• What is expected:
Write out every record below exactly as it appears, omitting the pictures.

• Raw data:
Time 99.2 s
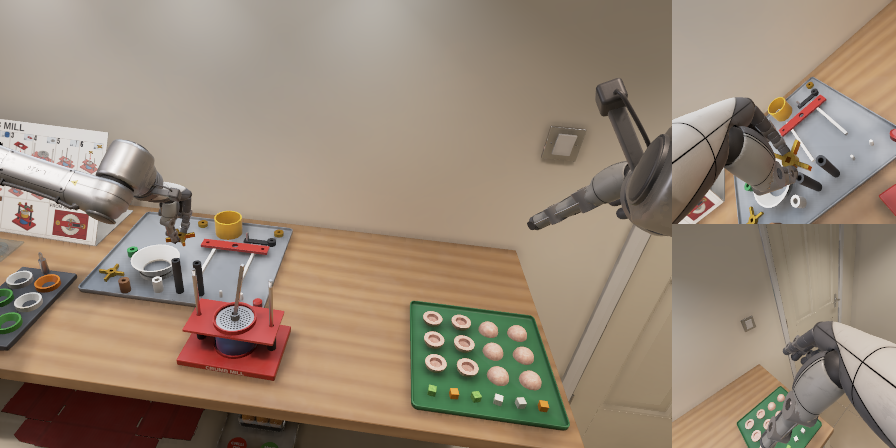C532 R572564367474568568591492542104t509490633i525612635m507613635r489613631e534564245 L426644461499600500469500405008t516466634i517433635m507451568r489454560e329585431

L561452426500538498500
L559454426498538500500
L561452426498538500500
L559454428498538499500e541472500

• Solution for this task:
Time 99.2 s
C532 R572564367474568568591492542104t509490633i525612635m507613635r489613631e534564245 L426644461499600500469500405008t516466634i517433635m507451568r489454560e329585431

L561452426500538498500
L559454426498538500500
L561452426498538500500
L559454428498538499500e541472500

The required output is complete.